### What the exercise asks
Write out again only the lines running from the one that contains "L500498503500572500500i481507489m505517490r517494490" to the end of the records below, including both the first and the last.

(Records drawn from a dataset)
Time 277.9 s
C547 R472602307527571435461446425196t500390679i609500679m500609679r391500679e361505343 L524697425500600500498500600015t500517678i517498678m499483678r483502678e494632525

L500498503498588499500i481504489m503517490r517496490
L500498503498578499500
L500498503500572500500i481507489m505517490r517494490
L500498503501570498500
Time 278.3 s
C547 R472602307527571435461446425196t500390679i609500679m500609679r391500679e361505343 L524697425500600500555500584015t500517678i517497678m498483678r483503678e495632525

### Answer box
L500498503500572500500i481507489m505517490r517494490
L500498503501570498500
Time 278.3 s
C547 R472602307527571435461446425196t500390679i609500679m500609679r391500679e361505343 L524697425500600500555500584015t500517678i517497678m498483678r483503678e495632525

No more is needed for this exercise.